Mets outfielder Brandon Nimmo has had a weird week. The outfielder was set to make his Spring Training debut on Wednesday afternoon, only to be scratched from the lineup because of a stomach ailment. The cause? According to Mets manager Mickey Callaway, Nimmo made himself some chicken and didn't cook the darn thing all the way through.

He was so proud of himself that he even took a picture of the finished product and sent it to his wife. Who among us hasn't snapped a pic of our kitchen creations to proudly share with our loved ones? I Instagram-storied some pasta I made last night, I just didn't have to throw up afterwards.

But despite losing a whopping four pounds overnight, Nimmo looks to be on the road to recovery. He was back at Spring Training Thursday morning, with a smile on his face, to chat with reporters about his tribulations in the kitchen.

A decent portion of the baseball world has reacted to this story with some combination of jest and scorn: "What a doofus," they say, "this grown man can't cook for himself? What in the world?" To all that I say: Back off, you cowards.

Look, it's certainly not a good thing that Brandon Nimmo ate some pink chicken, I'll give you that. But at least the guy is trying. I mean, he's probably got enough money to order in or eat out every night, or even hire a chef. Instead, this brave soul dared to try to improve his culinary skills in the difficult quest to become a self-sufficient adult, just like the rest of us. And as such, he deserves none of your ridicule.

But don't take my word for it.

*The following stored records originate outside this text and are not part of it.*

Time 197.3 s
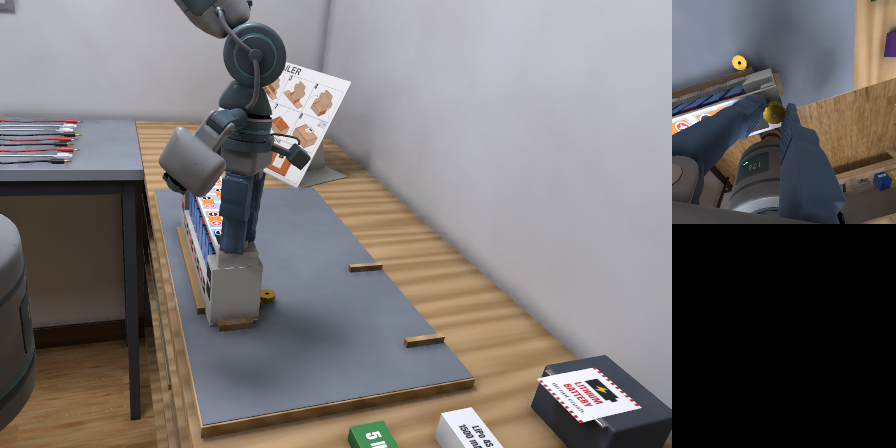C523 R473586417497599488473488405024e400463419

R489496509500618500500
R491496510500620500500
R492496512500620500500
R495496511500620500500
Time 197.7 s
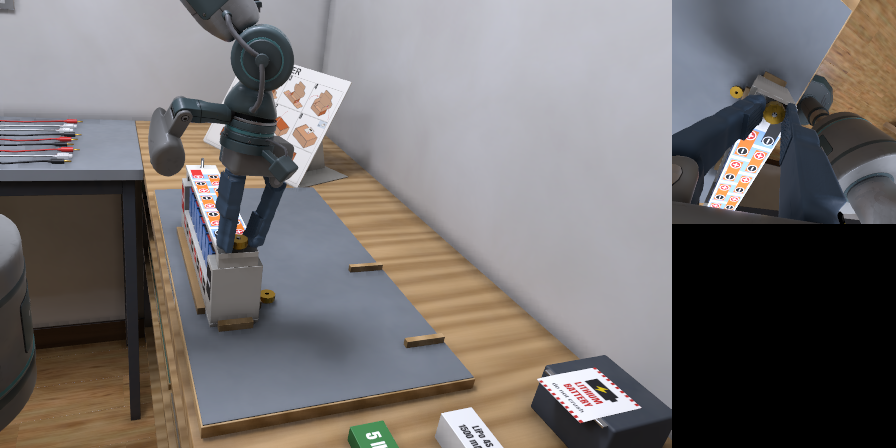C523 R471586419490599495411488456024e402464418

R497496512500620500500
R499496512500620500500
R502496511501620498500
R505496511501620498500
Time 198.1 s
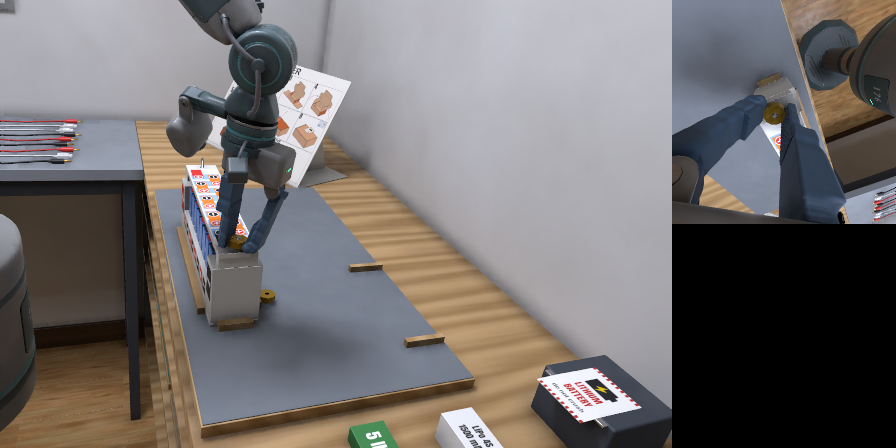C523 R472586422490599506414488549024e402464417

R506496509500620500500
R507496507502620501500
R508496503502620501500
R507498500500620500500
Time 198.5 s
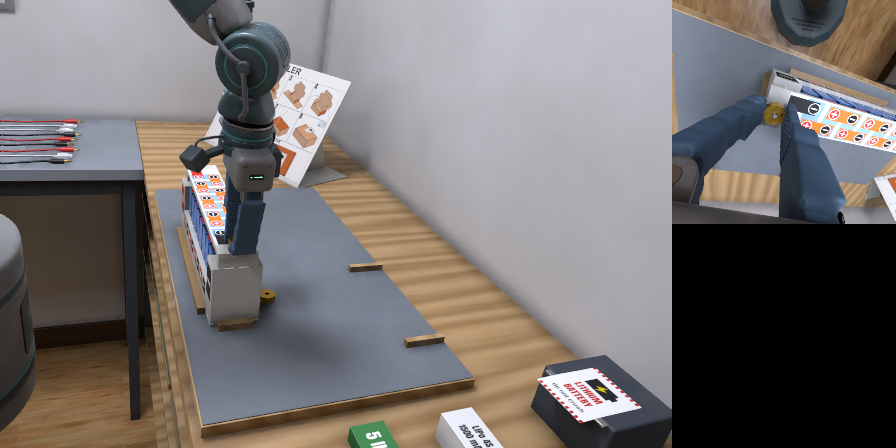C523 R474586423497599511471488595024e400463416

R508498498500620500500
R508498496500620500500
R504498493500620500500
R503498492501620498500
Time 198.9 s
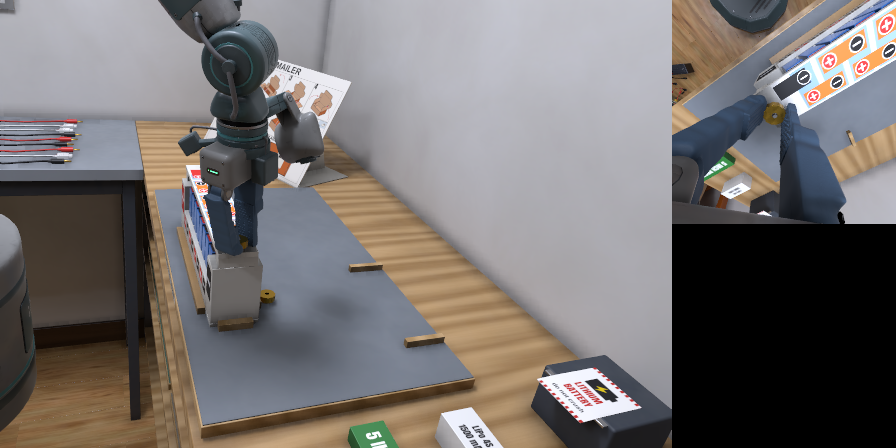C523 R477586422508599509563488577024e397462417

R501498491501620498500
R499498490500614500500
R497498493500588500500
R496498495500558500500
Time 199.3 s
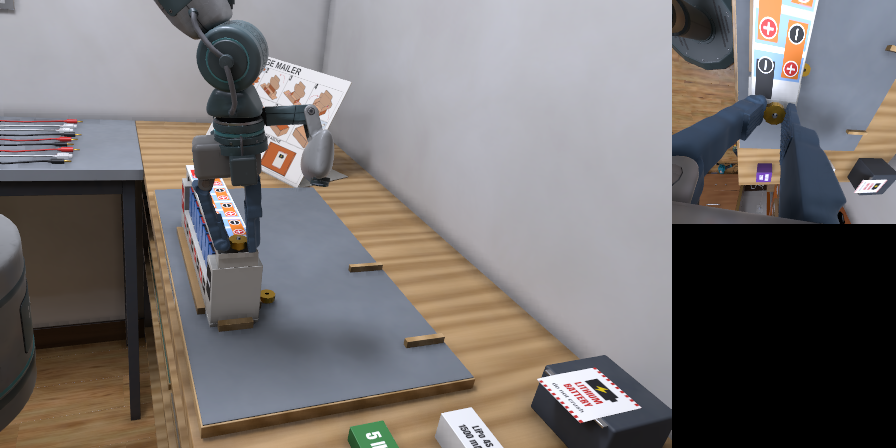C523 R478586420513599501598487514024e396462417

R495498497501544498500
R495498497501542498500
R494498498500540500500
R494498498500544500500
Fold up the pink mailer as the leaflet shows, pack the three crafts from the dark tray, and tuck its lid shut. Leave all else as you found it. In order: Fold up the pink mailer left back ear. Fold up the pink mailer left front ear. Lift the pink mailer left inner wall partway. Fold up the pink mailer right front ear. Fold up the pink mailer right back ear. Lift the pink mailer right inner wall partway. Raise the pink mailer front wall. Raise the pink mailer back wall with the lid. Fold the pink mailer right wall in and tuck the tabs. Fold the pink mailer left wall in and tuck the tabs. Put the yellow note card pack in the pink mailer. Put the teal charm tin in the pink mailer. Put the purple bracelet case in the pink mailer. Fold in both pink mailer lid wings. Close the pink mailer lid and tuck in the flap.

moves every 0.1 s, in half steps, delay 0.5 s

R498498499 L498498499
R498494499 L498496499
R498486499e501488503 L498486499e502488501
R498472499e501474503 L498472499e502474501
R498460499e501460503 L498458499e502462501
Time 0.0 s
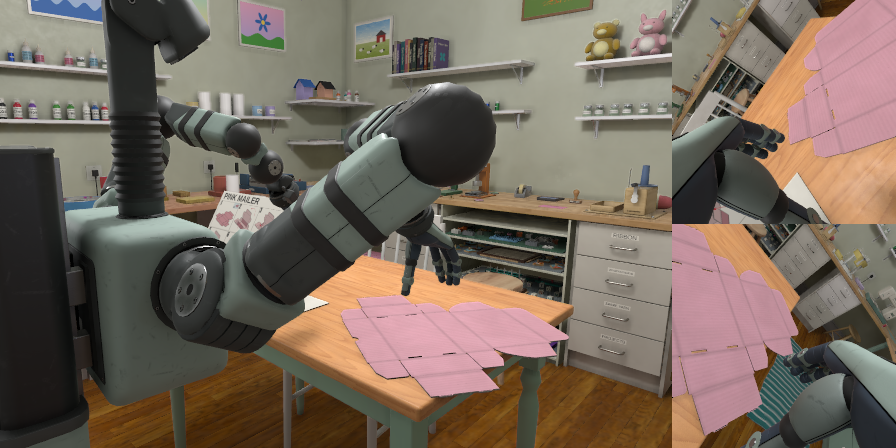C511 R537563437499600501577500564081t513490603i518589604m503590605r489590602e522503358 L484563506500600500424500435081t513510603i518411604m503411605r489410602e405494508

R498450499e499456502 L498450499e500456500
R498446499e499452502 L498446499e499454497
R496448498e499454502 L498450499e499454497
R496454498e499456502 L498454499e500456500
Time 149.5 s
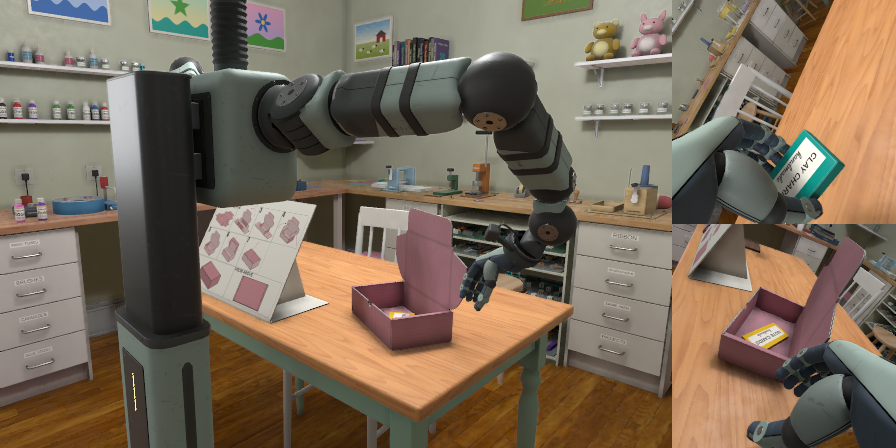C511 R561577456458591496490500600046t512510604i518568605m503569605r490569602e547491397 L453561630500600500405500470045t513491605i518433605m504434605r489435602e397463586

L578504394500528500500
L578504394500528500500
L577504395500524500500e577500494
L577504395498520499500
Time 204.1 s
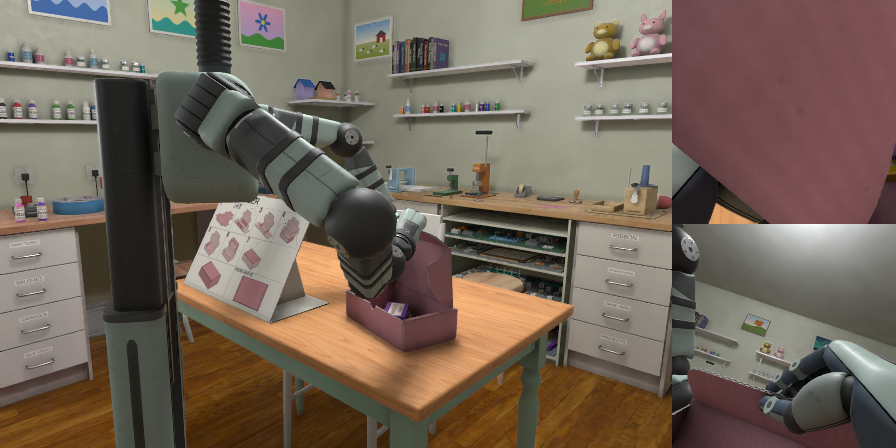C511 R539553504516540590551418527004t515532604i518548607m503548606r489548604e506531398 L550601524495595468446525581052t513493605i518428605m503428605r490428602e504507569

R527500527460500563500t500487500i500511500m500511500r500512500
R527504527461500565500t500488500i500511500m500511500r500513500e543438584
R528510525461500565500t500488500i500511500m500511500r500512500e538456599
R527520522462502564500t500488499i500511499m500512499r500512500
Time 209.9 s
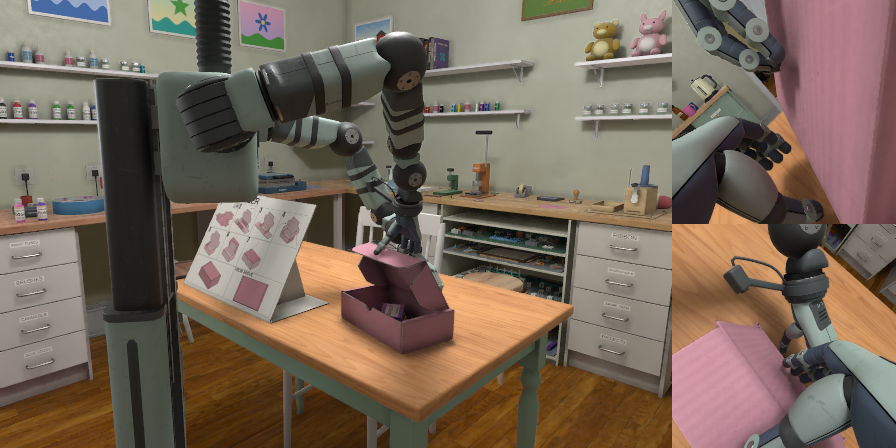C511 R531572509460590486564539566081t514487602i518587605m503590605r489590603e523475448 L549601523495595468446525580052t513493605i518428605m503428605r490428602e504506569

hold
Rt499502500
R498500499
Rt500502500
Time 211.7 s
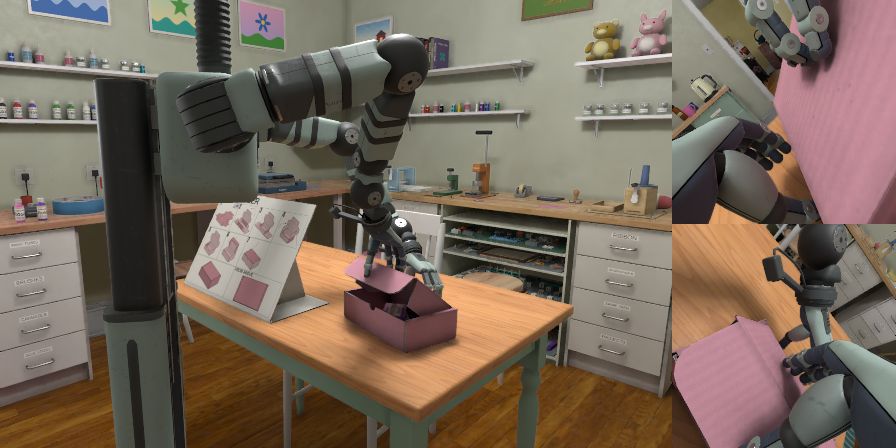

Here's Anthony Bourdain, from his book, Medium Raw.

"I do think the the idea that basic cooking skills are a virtue, that the ability to feed yourself and a few others with proficiency should be taught to every young man and woman as a fundamental skill, should become as vital to growing up as learning to wipe one's own ass, cross the street by oneself, or be trusted with money."

Nimmo is trying to live this ideal to the fullest, and the only way to really get comfortable in the kitchen is trial and error. Yeah, Nimmo's recent situation would fall on the "error" side of the ledger, but he'll be all the better for it when he opens up a restaurant one day.

Chances are, many of the brave Twitter warriors making fun of Nimmo haven't picked up a pair of tongs in months. They're probably on a first name basis with the delivery guy who comes knocking at the apartment door around 7 p.m. every night. Too terrified of over or under-cooking a slab of meat, the same folks who couldn't tell you the difference between paprika and cumin will hide behind their keyboards tossing "LOLs" and "WTFs" at my man Brandon just for trying to better himself.

One last point before I step off my soap box. When something embarrassing happens to you in life, you've got two choices: You can either refuse to tell anyone and spend the aftermath wallowing in your own shame or you can share your buffoonery with others and bring more laughter into the world. Nimmo is a male professional athlete -- a demographic that tends to be very concerned with maintaining an aura of macho invincibility -- and it would have been totally normal for him to have just told the Mets he got food poisoning or something. But no, he fessed up, loaded his honesty cannon with truth bullets and blasted facts -- hilarious and endearing facts -- directly into our brains. And for that we should applaud him.

Keep cooking Brandon, I can't wait to try what you whip up next.